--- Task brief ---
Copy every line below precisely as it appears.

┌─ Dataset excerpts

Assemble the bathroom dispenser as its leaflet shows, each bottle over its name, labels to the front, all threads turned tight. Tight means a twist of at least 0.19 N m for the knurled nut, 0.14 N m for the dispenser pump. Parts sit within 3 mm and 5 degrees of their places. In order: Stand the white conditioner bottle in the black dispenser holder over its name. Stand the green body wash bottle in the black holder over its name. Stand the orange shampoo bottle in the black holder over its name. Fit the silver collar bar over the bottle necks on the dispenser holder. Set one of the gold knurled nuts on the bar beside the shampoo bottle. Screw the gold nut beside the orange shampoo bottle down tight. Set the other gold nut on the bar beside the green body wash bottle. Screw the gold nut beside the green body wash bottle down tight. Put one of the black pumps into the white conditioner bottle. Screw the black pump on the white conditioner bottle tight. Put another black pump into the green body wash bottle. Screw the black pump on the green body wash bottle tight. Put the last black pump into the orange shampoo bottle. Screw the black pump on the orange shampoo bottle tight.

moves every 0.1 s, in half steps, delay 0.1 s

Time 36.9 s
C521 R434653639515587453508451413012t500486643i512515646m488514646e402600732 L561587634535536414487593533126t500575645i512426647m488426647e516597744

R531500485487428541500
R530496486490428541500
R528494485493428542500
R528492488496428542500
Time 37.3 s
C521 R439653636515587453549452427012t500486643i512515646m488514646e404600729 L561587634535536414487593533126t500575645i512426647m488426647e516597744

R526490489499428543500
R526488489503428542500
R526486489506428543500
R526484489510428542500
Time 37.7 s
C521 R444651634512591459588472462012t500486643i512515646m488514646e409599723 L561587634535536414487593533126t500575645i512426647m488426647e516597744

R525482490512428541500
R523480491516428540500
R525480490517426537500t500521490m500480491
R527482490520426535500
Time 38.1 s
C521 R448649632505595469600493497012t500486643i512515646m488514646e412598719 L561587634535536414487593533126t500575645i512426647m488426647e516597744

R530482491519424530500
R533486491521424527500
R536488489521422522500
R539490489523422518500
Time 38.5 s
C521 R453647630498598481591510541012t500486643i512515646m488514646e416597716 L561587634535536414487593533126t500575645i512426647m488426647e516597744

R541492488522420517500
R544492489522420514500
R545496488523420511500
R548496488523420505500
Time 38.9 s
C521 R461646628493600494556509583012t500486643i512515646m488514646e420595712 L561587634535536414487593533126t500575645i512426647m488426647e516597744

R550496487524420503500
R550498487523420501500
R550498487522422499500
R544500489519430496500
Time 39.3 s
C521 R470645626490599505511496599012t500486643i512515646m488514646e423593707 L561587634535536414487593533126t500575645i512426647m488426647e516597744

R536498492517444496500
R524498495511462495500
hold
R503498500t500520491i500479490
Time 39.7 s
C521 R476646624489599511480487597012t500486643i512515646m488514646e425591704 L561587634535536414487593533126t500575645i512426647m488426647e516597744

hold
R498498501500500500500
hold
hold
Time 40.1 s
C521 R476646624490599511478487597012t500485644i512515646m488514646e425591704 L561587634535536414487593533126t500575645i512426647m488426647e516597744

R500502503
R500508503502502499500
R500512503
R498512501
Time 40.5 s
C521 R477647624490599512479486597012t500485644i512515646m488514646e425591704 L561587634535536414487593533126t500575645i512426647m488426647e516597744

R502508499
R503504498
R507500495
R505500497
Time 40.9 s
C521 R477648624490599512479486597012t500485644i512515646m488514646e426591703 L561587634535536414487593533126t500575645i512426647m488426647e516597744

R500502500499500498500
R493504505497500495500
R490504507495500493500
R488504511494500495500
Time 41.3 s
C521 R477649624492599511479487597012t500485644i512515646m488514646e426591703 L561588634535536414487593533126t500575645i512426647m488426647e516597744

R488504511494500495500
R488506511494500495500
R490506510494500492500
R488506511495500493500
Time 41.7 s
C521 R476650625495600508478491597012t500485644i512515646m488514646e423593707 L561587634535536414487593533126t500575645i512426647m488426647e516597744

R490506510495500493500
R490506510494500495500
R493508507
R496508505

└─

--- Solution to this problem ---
Assemble the bathroom dispenser as its leaflet shows, each bottle over its name, labels to the front, all threads turned tight. Tight means a twist of at least 0.19 N m for the knurled nut, 0.14 N m for the dispenser pump. Parts sit within 3 mm and 5 degrees of their places. In order: Stand the white conditioner bottle in the black dispenser holder over its name. Stand the green body wash bottle in the black holder over its name. Stand the orange shampoo bottle in the black holder over its name. Fit the silver collar bar over the bottle necks on the dispenser holder. Set one of the gold knurled nuts on the bar beside the shampoo bottle. Screw the gold nut beside the orange shampoo bottle down tight. Set the other gold nut on the bar beside the green body wash bottle. Screw the gold nut beside the green body wash bottle down tight. Put one of the black pumps into the white conditioner bottle. Screw the black pump on the white conditioner bottle tight. Put another black pump into the green body wash bottle. Screw the black pump on the green body wash bottle tight. Put the last black pump into the orange shampoo bottle. Screw the black pump on the orange shampoo bottle tight.

moves every 0.1 s, in half steps, delay 0.1 s

Time 36.9 s
C521 R434653639515587453508451413012t500486643i512515646m488514646e402600732 L561587634535536414487593533126t500575645i512426647m488426647e516597744

R531500485487428541500
R530496486490428541500
R528494485493428542500
R528492488496428542500
Time 37.3 s
C521 R439653636515587453549452427012t500486643i512515646m488514646e404600729 L561587634535536414487593533126t500575645i512426647m488426647e516597744

R526490489499428543500
R526488489503428542500
R526486489506428543500
R526484489510428542500
Time 37.7 s
C521 R444651634512591459588472462012t500486643i512515646m488514646e409599723 L561587634535536414487593533126t500575645i512426647m488426647e516597744

R525482490512428541500
R523480491516428540500
R525480490517426537500t500521490m500480491
R527482490520426535500
Time 38.1 s
C521 R448649632505595469600493497012t500486643i512515646m488514646e412598719 L561587634535536414487593533126t500575645i512426647m488426647e516597744

R530482491519424530500
R533486491521424527500
R536488489521422522500
R539490489523422518500
Time 38.5 s
C521 R453647630498598481591510541012t500486643i512515646m488514646e416597716 L561587634535536414487593533126t500575645i512426647m488426647e516597744

R541492488522420517500
R544492489522420514500
R545496488523420511500
R548496488523420505500
Time 38.9 s
C521 R461646628493600494556509583012t500486643i512515646m488514646e420595712 L561587634535536414487593533126t500575645i512426647m488426647e516597744

R550496487524420503500
R550498487523420501500
R550498487522422499500
R544500489519430496500
Time 39.3 s
C521 R470645626490599505511496599012t500486643i512515646m488514646e423593707 L561587634535536414487593533126t500575645i512426647m488426647e516597744

R536498492517444496500
R524498495511462495500
hold
R503498500t500520491i500479490
Time 39.7 s
C521 R476646624489599511480487597012t500486643i512515646m488514646e425591704 L561587634535536414487593533126t500575645i512426647m488426647e516597744

hold
R498498501500500500500
hold
hold
Time 40.1 s
C521 R476646624490599511478487597012t500485644i512515646m488514646e425591704 L561587634535536414487593533126t500575645i512426647m488426647e516597744

R500502503
R500508503502502499500
R500512503
R498512501
Time 40.5 s
C521 R477647624490599512479486597012t500485644i512515646m488514646e425591704 L561587634535536414487593533126t500575645i512426647m488426647e516597744

R502508499
R503504498
R507500495
R505500497
Time 40.9 s
C521 R477648624490599512479486597012t500485644i512515646m488514646e426591703 L561587634535536414487593533126t500575645i512426647m488426647e516597744

R500502500499500498500
R493504505497500495500
R490504507495500493500
R488504511494500495500
Time 41.3 s
C521 R477649624492599511479487597012t500485644i512515646m488514646e426591703 L561588634535536414487593533126t500575645i512426647m488426647e516597744

R488504511494500495500
R488506511494500495500
R490506510494500492500
R488506511495500493500
Time 41.7 s
C521 R476650625495600508478491597012t500485644i512515646m488514646e423593707 L561587634535536414487593533126t500575645i512426647m488426647e516597744

R490506510495500493500
R490506510494500495500
R493508507
R496508505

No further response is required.